A ringing cheer was the only reply, and the men broke up into knots, canvassing the chances of meeting with the murderers soon. The brigade altogether numbered about seventy men, far less in number than the band of Velveteens, but every man was a dead shot, brave as a lion, and knew the country by heart. Like all trapper bands they were composed of a sprinkling of all nationalities—chiefly, however, of American birth. From the gray-haired mountaineer of sixty years to beardless boys scarcely twenty, but upon whose youthful faces the wild life of the border had set its mark. Massy and Pat Dada stole out of the camp, and as night came on Dave set his guards and took precautions which the others had neglected, and which had resulted so fatally. He felt tolerable certain that the calamities which had fallen upon them could be laid only to the blame of Velveteens and Rafe Norris, but was not sure.

Scarcely had the sun gone down, when the moon rolled up in the sky and shed a mellow radiance on the scene. Dave made the circuit of the pickets about the edge of the strip of timber in which the camp was made, when he noticed, out upon the plain, a sort of wavering which rested on the grass and seemed to move slowly up.
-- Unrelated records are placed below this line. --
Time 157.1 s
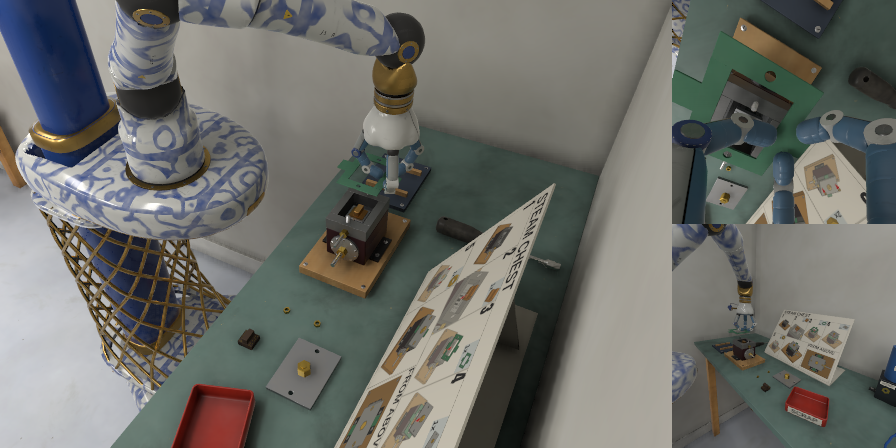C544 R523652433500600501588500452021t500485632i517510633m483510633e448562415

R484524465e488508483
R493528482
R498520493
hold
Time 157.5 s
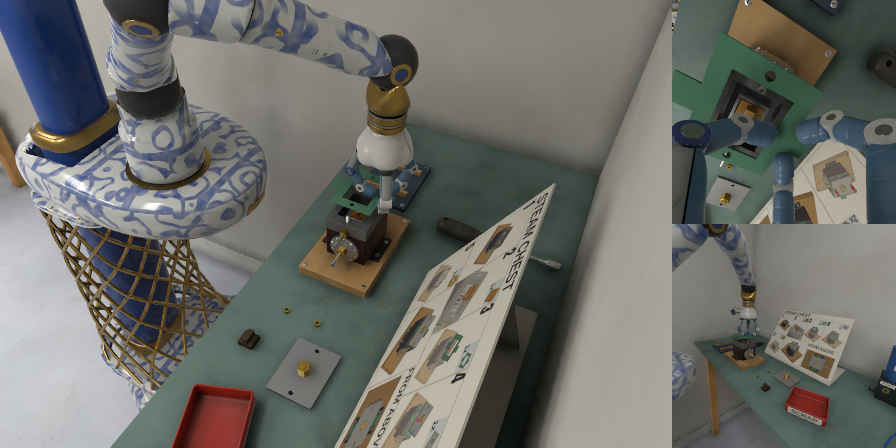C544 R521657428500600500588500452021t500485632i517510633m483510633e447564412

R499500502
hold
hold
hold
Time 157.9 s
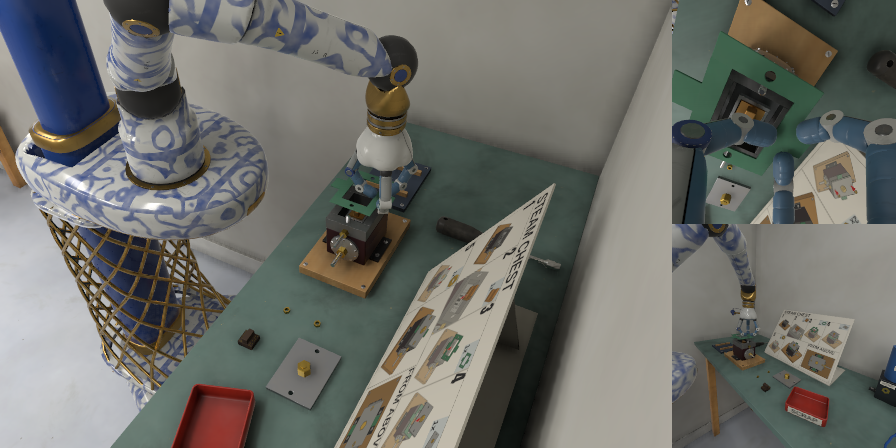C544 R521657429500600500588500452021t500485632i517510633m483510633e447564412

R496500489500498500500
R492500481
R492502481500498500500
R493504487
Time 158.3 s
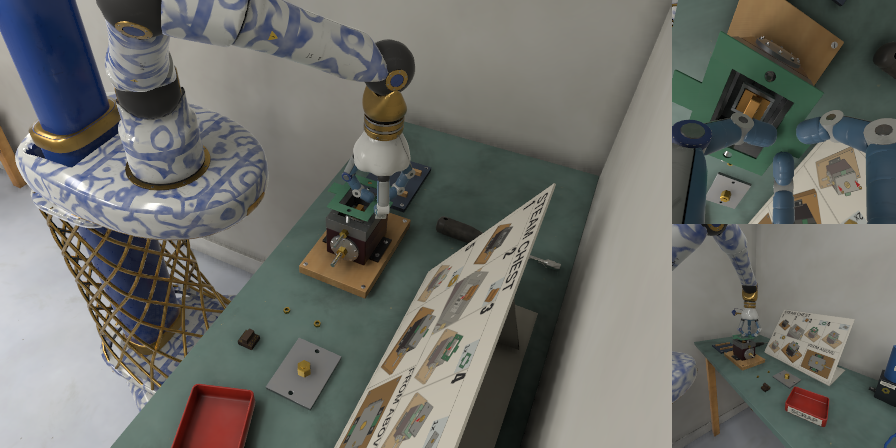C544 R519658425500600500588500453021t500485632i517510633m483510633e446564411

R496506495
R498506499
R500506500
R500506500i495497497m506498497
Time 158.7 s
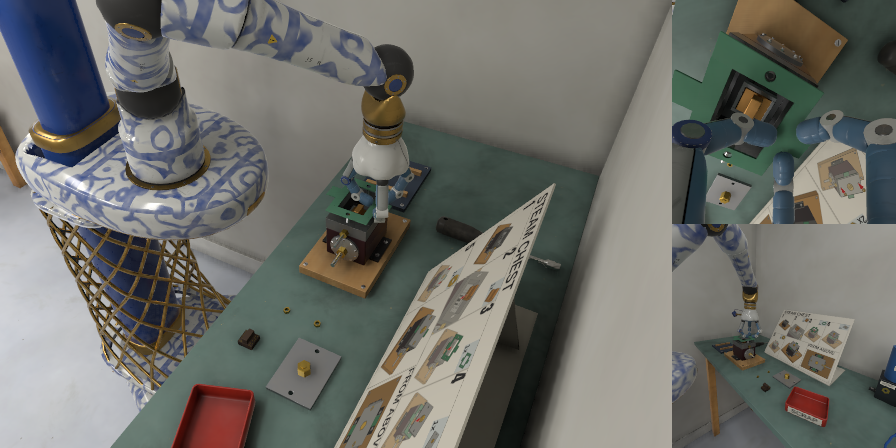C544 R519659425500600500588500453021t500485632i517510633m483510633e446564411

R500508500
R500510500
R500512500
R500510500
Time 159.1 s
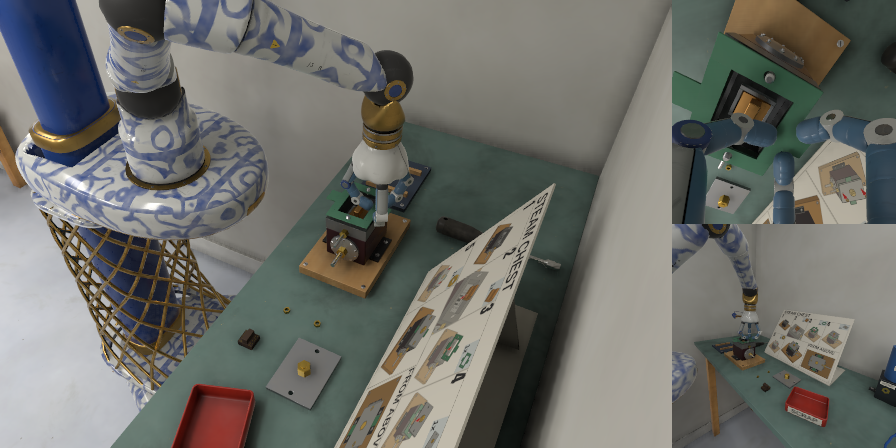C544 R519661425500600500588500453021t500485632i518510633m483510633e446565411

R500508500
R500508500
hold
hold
These black spots whatever they were puzzled him extremely, and he called the attention of the guard to them.

“I’ve hed my eye on those spots for the last ten minnits,” replied the man, “and I’ll be cussed if I can make ’em out. What was that?”

Both had caught the gleam of some metallic substance in the moonlight. Dave uttered a low exclamation, and caught the guard by the arm.
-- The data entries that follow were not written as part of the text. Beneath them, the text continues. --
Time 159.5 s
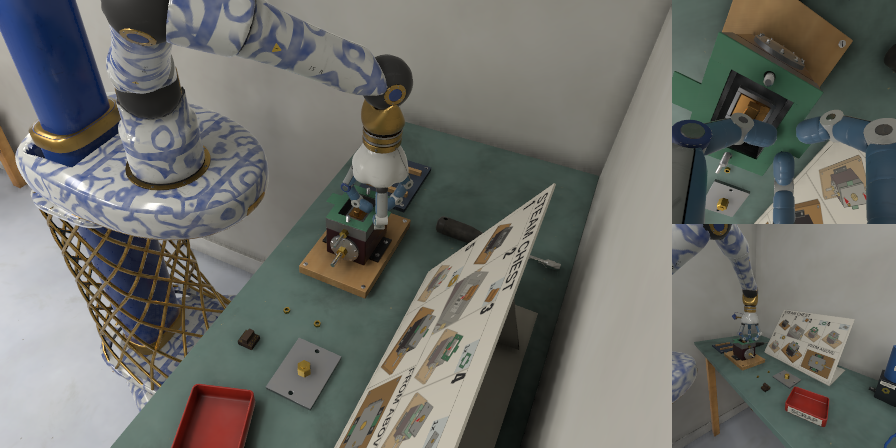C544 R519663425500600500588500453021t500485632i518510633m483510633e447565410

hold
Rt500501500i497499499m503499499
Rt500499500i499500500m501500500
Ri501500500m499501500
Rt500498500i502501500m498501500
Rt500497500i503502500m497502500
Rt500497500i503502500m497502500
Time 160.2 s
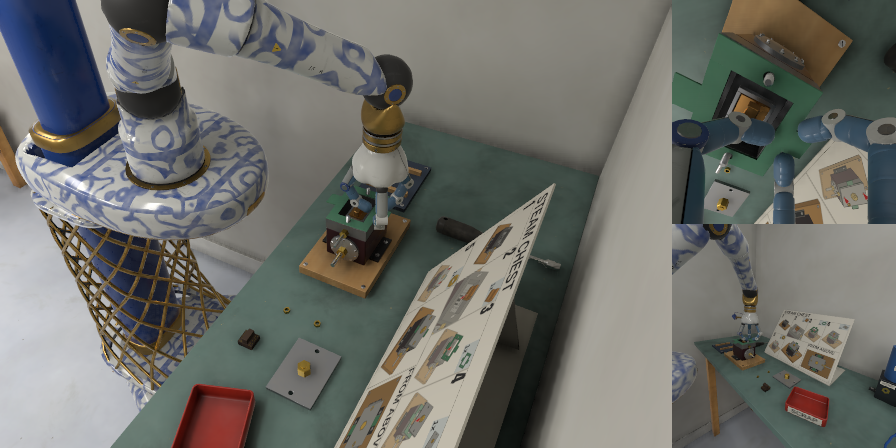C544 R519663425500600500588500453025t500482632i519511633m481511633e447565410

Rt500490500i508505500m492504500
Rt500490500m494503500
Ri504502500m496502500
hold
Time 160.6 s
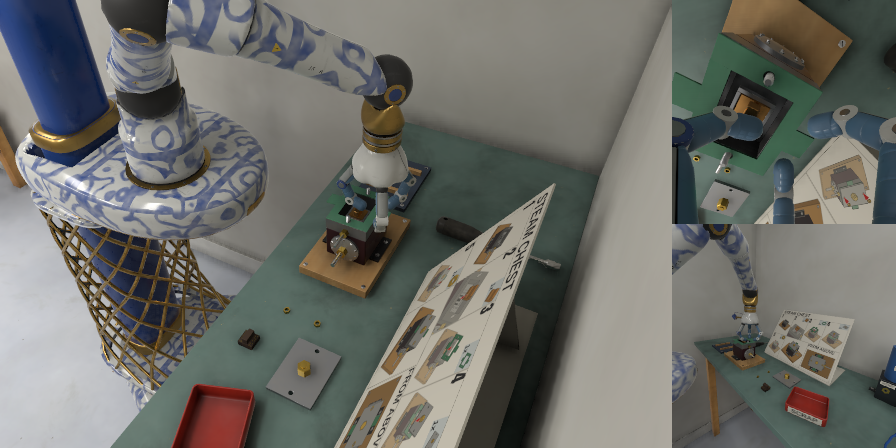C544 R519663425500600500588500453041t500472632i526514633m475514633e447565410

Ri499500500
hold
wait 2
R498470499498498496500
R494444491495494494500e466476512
“There they come, by heaven! Stand firm now, and don’t fire unless they make a rush.”

Dave was right, for those dark shadows creeping up so slowly were the forms of their enemies gathering for a rush upon the camp. They were crawling along the short prairie grass, shading themselves as much as possible behind the hummocks, and getting as near as was safe to the line of woods before the rush was made. Velveteens was there, crouching upon the sod, and nursing in his heart the most bitter hatred of all who were dear to Myrtle. There, too, crouched the two men who had been flogged by the borderers, crouching like tigers ready for the spring, each man with a rifle in his grasp and his revolvers in the belt. Mixed with these were their red allies, the Modoc Sioux, eager for scalps, and caring but little from whom those scalps were taken. It seemed impossible that the trappers could withstand the rush of this powerful body.

Hark! They are gathering for the rush now, and weapons are tightly grasped as the whispered word of command goes down the line. The signal will be a shot from a rifle, and Velveteens is to give it. Rising slowly to his knees, he brought the deadly rifle to his shoulder, and pointed it at the motionless form of the guard who was talking with Dave Farrell, but, as the rifle came to a level, the man glided suddenly behind a tree, and Velveteens lowered the weapon in surprise.

“Lucky fur ye, my man,” he muttered. “Thar; come on!”

The rifle cracked, and the bullet was buried in the tree behind which the guard was stationed, and the band rushed forward like leaping grayhounds. But, the rifle-shot seemed to be a signal to the others, and the whole front of the strip of woods is in a blaze, so rapid is the discharge of rifles about it. The trappers have not been caught napping, and the tables are turned upon the assailants who go down, man by man, fearfully decimated by the deadly fire. Prairie men do not waste bullets. They take deadly aim, and generally speaking the man drops at whom the ball is sped, and when the band of outlaws reached the woods, nearly one third of their number were beyond the reach of human aid. They stood in the moonlight, exposed to that dreadful fire, while the trappers were covered by trees. No wonder the British crew were rent asunder as if by an earthquake, and scattered both ways, leaving the front of the trappers clear.

“Whoop!” yelled one of the hunters. “Give ’em Hail Columby, boys, and durn the odds.”